Officially, only one banknote has not been released in circulation because of a mistake, even though other banknotes with mistakes had been issued.

=== Banknote examples ===

These are the most important mistakes that have been noticed to date:
- Both designs of the 50 fening banknote imprinted the adjective "convertible" next to the noun "pfenig", although only the mark has the "convertible" prefix ("50 KONVERTIBILNIH PFENIGA" / "50 КОНВЕРТИБИЛНИХ ПФЕНИГА").
- The KM 1 banknote for Republika Srpska was imprinted "ИВО АНДРИЂ / IVO ANDRIĐ" instead of "ИВО АНДРИЋ / IVO ANDRIĆ". This banknote was immediately removed from circulation.

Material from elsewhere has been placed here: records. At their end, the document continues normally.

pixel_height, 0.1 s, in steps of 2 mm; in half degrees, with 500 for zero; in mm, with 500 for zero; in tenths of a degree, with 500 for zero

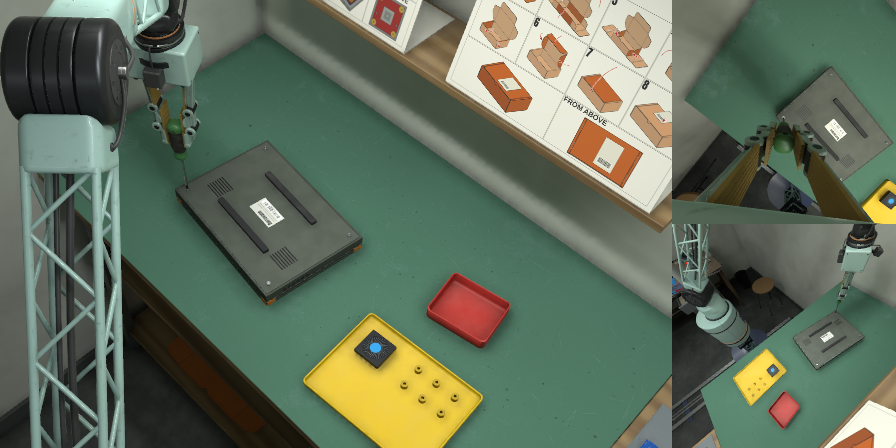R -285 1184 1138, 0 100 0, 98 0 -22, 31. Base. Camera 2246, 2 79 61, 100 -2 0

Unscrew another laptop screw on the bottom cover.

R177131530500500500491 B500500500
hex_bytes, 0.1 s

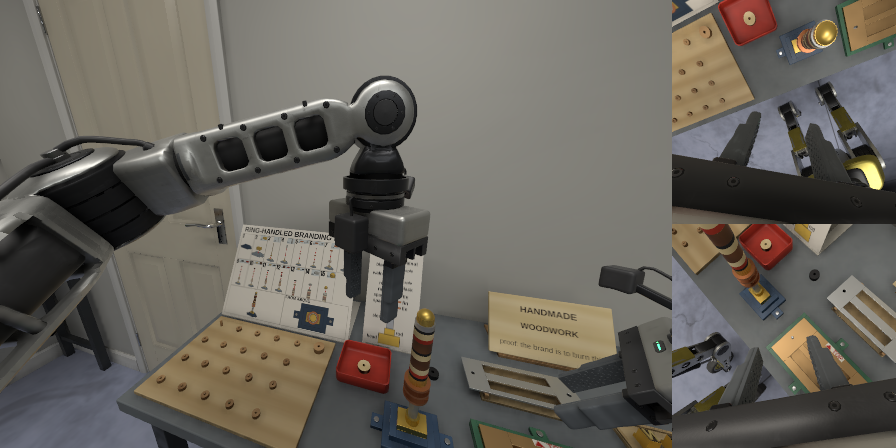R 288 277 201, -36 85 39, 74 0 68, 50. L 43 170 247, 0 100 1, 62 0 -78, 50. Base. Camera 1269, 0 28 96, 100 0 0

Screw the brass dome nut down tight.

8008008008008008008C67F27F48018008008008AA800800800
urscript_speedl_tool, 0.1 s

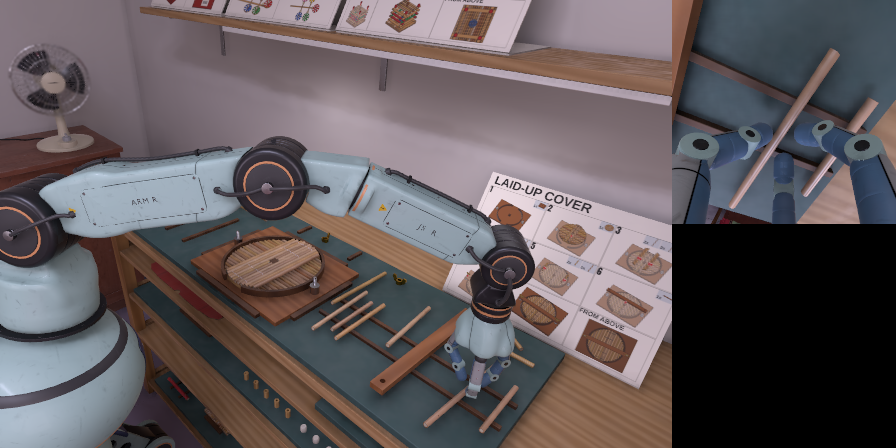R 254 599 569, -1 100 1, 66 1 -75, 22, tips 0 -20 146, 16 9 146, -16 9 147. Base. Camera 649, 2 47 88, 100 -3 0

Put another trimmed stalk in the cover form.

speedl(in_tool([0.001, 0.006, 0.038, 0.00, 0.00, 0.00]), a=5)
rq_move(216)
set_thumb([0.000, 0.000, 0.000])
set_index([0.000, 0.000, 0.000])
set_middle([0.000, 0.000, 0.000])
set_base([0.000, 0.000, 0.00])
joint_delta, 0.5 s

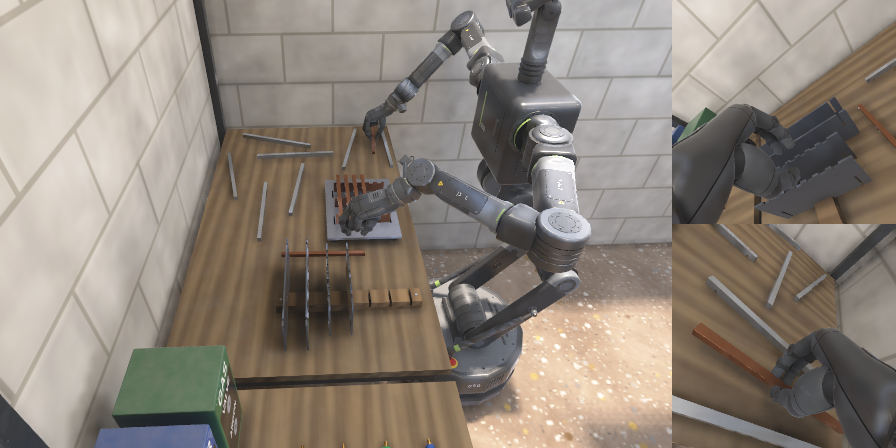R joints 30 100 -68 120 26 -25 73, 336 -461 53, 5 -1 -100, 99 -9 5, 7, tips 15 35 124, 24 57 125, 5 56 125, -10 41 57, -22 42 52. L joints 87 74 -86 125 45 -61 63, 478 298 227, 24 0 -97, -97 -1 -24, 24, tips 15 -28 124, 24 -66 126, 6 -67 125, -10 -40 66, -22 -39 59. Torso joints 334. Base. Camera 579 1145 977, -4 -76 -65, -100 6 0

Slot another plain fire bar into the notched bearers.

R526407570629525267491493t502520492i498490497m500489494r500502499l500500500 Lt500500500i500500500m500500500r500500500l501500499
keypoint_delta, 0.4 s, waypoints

- Both designs of the KM 5 banknote had the Cyrillic word "five" incorrectly printed in Latin script on its reverse ("PET КОНВЕРТИБИЛНИХ МАРАКА", instead of "ПЕТ ..."). Also, Meša Selimović's name is written in Cyrillic as "Меща Селимовић" instead of "Meша Селимовић" (the letter щ is not even used in any of the official languages of Bosnia and Herzegovina).

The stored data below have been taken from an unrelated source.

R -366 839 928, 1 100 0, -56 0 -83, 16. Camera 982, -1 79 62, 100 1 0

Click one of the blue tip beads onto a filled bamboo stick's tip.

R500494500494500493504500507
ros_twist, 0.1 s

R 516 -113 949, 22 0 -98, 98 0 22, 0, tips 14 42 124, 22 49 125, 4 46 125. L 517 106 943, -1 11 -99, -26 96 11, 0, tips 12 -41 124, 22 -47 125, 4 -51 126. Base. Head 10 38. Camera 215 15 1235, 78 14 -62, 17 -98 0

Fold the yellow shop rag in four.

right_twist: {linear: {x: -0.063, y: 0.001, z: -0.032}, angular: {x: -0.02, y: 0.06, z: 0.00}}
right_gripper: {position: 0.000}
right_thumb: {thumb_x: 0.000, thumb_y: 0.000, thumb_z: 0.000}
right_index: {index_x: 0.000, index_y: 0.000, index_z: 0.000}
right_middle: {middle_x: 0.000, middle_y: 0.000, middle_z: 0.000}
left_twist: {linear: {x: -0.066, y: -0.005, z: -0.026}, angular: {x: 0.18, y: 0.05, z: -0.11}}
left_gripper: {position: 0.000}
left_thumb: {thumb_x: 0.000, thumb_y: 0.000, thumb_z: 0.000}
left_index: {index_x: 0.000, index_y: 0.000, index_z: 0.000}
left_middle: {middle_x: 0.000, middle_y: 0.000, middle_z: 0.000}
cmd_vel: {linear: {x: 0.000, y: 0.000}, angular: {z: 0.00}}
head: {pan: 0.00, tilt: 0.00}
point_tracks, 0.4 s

- The KM 10 banknote for Republika Srpska, first series, 1998, had Aleksa Šantić's name printed in Latin script although it should have been printed in Cyrillic script as it is on all other examples of the 1998 series.
- Both designs of the KM 100 banknote were incorrectly printed with the Cyrillic abbreviation of the Central Bank of Bosnia and Herzegovina with "Џ / Dž" instead of "Ц / C" (i. e. "ЏББХ / DžBBH" instead of "ЦББХ / CBBH") in the safety bar.
- In 2017, Edin Bujak of the Department of Archaeology of the Faculty of Philosophy in Sarajevo noticed a mistake on the KM 10 banknote for the Federation of B&H. The picture of the stećak on the reverse is actually a picture of a stećak from Križevići, Olovo and not from the Radimlja necropolis as stated on the banknote. The Central Bank of Bosnia and Herzegovina confirmed this mistake, and it will be corrected in future printing of the banknote.

=== Coin examples ===
- The name of the subdivision of the convertible mark has been incorrectly engraved on coins: the word "pfenig" has been engraved as "fening". This mistake has taken such a hold, especially because there were and are no 50 pfenig/fening banknotes in circulation, that "fening" was officially adopted as the name of the hundredth unit of the KM and is not recognized as incorrect.